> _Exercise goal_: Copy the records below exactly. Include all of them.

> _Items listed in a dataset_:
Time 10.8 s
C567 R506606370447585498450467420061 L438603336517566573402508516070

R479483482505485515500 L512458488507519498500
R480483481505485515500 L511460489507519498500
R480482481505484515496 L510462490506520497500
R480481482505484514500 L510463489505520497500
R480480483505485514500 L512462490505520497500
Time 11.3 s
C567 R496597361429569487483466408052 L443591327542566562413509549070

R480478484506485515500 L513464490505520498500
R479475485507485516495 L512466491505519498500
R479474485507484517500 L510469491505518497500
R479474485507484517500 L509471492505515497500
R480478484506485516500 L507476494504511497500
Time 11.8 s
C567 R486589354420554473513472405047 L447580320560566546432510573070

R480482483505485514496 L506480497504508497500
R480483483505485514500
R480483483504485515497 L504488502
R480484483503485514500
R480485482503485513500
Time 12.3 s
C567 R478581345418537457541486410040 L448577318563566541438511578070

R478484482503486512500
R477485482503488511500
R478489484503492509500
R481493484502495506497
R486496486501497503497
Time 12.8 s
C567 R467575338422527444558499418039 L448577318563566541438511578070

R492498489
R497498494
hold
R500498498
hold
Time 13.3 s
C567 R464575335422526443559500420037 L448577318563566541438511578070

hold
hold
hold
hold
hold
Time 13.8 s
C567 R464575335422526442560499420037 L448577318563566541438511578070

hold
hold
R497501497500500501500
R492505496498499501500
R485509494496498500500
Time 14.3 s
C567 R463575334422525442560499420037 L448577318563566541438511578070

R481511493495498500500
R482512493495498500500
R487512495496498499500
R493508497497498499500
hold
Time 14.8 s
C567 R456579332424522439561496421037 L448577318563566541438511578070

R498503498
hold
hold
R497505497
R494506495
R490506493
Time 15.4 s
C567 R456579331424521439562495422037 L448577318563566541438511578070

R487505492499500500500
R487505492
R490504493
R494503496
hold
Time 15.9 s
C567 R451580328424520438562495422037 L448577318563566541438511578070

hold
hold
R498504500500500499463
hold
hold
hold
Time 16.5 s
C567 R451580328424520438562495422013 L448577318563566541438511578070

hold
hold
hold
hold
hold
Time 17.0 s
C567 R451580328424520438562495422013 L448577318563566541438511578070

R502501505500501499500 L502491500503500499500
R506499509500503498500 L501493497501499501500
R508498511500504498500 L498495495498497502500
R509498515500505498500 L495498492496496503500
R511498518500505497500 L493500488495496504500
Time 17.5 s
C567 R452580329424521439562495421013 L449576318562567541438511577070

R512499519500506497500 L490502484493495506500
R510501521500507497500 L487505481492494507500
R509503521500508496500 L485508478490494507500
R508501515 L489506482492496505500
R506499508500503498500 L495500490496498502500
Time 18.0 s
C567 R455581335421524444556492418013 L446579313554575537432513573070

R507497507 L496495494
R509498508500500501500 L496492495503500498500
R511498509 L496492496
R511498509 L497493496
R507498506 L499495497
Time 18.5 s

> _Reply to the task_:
Time 10.8 s
C567 R506606370447585498450467420061 L438603336517566573402508516070

R479483482505485515500 L512458488507519498500
R480483481505485515500 L511460489507519498500
R480482481505484515496 L510462490506520497500
R480481482505484514500 L510463489505520497500
R480480483505485514500 L512462490505520497500
Time 11.3 s
C567 R496597361429569487483466408052 L443591327542566562413509549070

R480478484506485515500 L513464490505520498500
R479475485507485516495 L512466491505519498500
R479474485507484517500 L510469491505518497500
R479474485507484517500 L509471492505515497500
R480478484506485516500 L507476494504511497500
Time 11.8 s
C567 R486589354420554473513472405047 L447580320560566546432510573070

R480482483505485514496 L506480497504508497500
R480483483505485514500
R480483483504485515497 L504488502
R480484483503485514500
R480485482503485513500
Time 12.3 s
C567 R478581345418537457541486410040 L448577318563566541438511578070

R478484482503486512500
R477485482503488511500
R478489484503492509500
R481493484502495506497
R486496486501497503497
Time 12.8 s
C567 R467575338422527444558499418039 L448577318563566541438511578070

R492498489
R497498494
hold
R500498498
hold
Time 13.3 s
C567 R464575335422526443559500420037 L448577318563566541438511578070

hold
hold
hold
hold
hold
Time 13.8 s
C567 R464575335422526442560499420037 L448577318563566541438511578070

hold
hold
R497501497500500501500
R492505496498499501500
R485509494496498500500
Time 14.3 s
C567 R463575334422525442560499420037 L448577318563566541438511578070

R481511493495498500500
R482512493495498500500
R487512495496498499500
R493508497497498499500
hold
Time 14.8 s
C567 R456579332424522439561496421037 L448577318563566541438511578070

R498503498
hold
hold
R497505497
R494506495
R490506493
Time 15.4 s
C567 R456579331424521439562495422037 L448577318563566541438511578070

R487505492499500500500
R487505492
R490504493
R494503496
hold
Time 15.9 s
C567 R451580328424520438562495422037 L448577318563566541438511578070

hold
hold
R498504500500500499463
hold
hold
hold
Time 16.5 s
C567 R451580328424520438562495422013 L448577318563566541438511578070

hold
hold
hold
hold
hold
Time 17.0 s
C567 R451580328424520438562495422013 L448577318563566541438511578070

R502501505500501499500 L502491500503500499500
R506499509500503498500 L501493497501499501500
R508498511500504498500 L498495495498497502500
R509498515500505498500 L495498492496496503500
R511498518500505497500 L493500488495496504500
Time 17.5 s
C567 R452580329424521439562495421013 L449576318562567541438511577070

R512499519500506497500 L490502484493495506500
R510501521500507497500 L487505481492494507500
R509503521500508496500 L485508478490494507500
R508501515 L489506482492496505500
R506499508500503498500 L495500490496498502500
Time 18.0 s
C567 R455581335421524444556492418013 L446579313554575537432513573070

R507497507 L496495494
R509498508500500501500 L496492495503500498500
R511498509 L496492496
R511498509 L497493496
R507498506 L499495497
Time 18.5 s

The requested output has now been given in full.